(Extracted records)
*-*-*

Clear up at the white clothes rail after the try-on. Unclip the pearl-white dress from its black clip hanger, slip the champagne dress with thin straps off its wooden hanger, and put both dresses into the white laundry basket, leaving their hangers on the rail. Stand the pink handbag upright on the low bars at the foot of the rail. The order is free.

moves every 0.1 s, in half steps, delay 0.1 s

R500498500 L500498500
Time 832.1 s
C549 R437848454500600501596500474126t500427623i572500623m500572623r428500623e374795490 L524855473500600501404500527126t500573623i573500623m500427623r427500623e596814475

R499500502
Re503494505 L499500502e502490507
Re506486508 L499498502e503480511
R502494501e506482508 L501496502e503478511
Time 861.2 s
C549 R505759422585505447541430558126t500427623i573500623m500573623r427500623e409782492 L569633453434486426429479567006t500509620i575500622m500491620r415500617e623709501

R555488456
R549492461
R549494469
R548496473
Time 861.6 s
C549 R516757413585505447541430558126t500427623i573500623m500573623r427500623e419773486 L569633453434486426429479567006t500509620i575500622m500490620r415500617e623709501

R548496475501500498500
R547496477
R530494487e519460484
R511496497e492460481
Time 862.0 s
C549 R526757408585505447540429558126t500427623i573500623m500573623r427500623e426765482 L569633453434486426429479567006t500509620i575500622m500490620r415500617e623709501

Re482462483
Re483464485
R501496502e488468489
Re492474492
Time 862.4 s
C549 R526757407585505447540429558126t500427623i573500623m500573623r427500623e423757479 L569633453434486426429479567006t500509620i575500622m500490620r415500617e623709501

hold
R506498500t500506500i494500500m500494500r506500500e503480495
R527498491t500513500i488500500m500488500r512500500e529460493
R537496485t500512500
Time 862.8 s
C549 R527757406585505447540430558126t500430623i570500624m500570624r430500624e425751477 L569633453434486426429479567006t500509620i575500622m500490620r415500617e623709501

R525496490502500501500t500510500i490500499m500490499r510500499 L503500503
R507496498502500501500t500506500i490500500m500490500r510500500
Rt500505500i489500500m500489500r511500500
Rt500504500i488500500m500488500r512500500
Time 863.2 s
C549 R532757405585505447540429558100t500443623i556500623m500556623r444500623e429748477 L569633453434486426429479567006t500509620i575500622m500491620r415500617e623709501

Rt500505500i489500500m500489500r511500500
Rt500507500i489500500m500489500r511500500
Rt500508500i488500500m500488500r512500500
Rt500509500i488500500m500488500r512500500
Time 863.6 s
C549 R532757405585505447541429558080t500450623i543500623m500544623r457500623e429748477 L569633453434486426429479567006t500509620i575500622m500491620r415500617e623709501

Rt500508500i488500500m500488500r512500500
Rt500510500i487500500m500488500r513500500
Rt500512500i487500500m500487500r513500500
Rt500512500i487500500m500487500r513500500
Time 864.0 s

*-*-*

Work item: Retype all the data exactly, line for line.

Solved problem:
Clear up at the white clothes rail after the try-on. Unclip the pearl-white dress from its black clip hanger, slip the champagne dress with thin straps off its wooden hanger, and put both dresses into the white laundry basket, leaving their hangers on the rail. Stand the pink handbag upright on the low bars at the foot of the rail. The order is free.

moves every 0.1 s, in half steps, delay 0.1 s

R500498500 L500498500
Time 832.1 s
C549 R437848454500600501596500474126t500427623i572500623m500572623r428500623e374795490 L524855473500600501404500527126t500573623i573500623m500427623r427500623e596814475

R499500502
Re503494505 L499500502e502490507
Re506486508 L499498502e503480511
R502494501e506482508 L501496502e503478511
Time 861.2 s
C549 R505759422585505447541430558126t500427623i573500623m500573623r427500623e409782492 L569633453434486426429479567006t500509620i575500622m500491620r415500617e623709501

R555488456
R549492461
R549494469
R548496473
Time 861.6 s
C549 R516757413585505447541430558126t500427623i573500623m500573623r427500623e419773486 L569633453434486426429479567006t500509620i575500622m500490620r415500617e623709501

R548496475501500498500
R547496477
R530494487e519460484
R511496497e492460481
Time 862.0 s
C549 R526757408585505447540429558126t500427623i573500623m500573623r427500623e426765482 L569633453434486426429479567006t500509620i575500622m500490620r415500617e623709501

Re482462483
Re483464485
R501496502e488468489
Re492474492
Time 862.4 s
C549 R526757407585505447540429558126t500427623i573500623m500573623r427500623e423757479 L569633453434486426429479567006t500509620i575500622m500490620r415500617e623709501

hold
R506498500t500506500i494500500m500494500r506500500e503480495
R527498491t500513500i488500500m500488500r512500500e529460493
R537496485t500512500
Time 862.8 s
C549 R527757406585505447540430558126t500430623i570500624m500570624r430500624e425751477 L569633453434486426429479567006t500509620i575500622m500490620r415500617e623709501

R525496490502500501500t500510500i490500499m500490499r510500499 L503500503
R507496498502500501500t500506500i490500500m500490500r510500500
Rt500505500i489500500m500489500r511500500
Rt500504500i488500500m500488500r512500500
Time 863.2 s
C549 R532757405585505447540429558100t500443623i556500623m500556623r444500623e429748477 L569633453434486426429479567006t500509620i575500622m500491620r415500617e623709501

Rt500505500i489500500m500489500r511500500
Rt500507500i489500500m500489500r511500500
Rt500508500i488500500m500488500r512500500
Rt500509500i488500500m500488500r512500500
Time 863.6 s
C549 R532757405585505447541429558080t500450623i543500623m500544623r457500623e429748477 L569633453434486426429479567006t500509620i575500622m500491620r415500617e623709501

Rt500508500i488500500m500488500r512500500
Rt500510500i487500500m500488500r513500500
Rt500512500i487500500m500487500r513500500
Rt500512500i487500500m500487500r513500500
Time 864.0 s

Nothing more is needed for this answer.